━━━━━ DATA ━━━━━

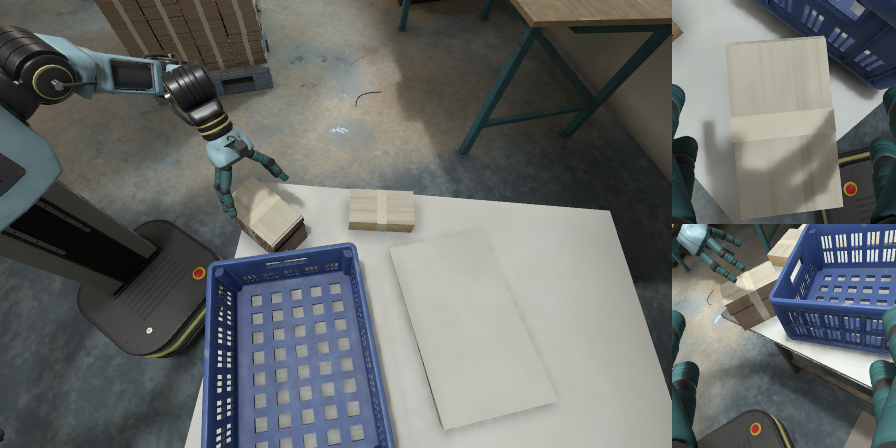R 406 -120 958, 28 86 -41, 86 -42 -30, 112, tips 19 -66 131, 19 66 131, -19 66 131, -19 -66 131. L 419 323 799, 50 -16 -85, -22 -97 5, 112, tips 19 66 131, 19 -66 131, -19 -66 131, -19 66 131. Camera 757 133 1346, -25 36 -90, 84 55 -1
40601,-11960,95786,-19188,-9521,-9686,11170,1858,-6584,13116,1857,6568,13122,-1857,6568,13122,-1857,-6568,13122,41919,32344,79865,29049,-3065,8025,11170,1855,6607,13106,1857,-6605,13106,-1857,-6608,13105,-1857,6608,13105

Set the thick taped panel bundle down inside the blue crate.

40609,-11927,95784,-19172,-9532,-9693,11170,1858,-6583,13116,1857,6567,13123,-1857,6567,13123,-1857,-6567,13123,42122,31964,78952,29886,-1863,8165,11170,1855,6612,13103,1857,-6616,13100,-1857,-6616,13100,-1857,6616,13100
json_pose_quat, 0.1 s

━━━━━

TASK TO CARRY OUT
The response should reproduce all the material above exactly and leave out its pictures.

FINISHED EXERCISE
R 406 -120 958, 28 86 -41, 86 -42 -30, 112, tips 19 -66 131, 19 66 131, -19 66 131, -19 -66 131. L 419 323 799, 50 -16 -85, -22 -97 5, 112, tips 19 66 131, 19 -66 131, -19 -66 131, -19 66 131. Camera 757 133 1346, -25 36 -90, 84 55 -1
40601,-11960,95786,-19188,-9521,-9686,11170,1858,-6584,13116,1857,6568,13122,-1857,6568,13122,-1857,-6568,13122,41919,32344,79865,29049,-3065,8025,11170,1855,6607,13106,1857,-6605,13106,-1857,-6608,13105,-1857,6608,13105

Set the thick taped panel bundle down inside the blue crate.

40609,-11927,95784,-19172,-9532,-9693,11170,1858,-6583,13116,1857,6567,13123,-1857,6567,13123,-1857,-6567,13123,42122,31964,78952,29886,-1863,8165,11170,1855,6612,13103,1857,-6616,13100,-1857,-6616,13100,-1857,6616,13100
json_pose_quat, 0.1 s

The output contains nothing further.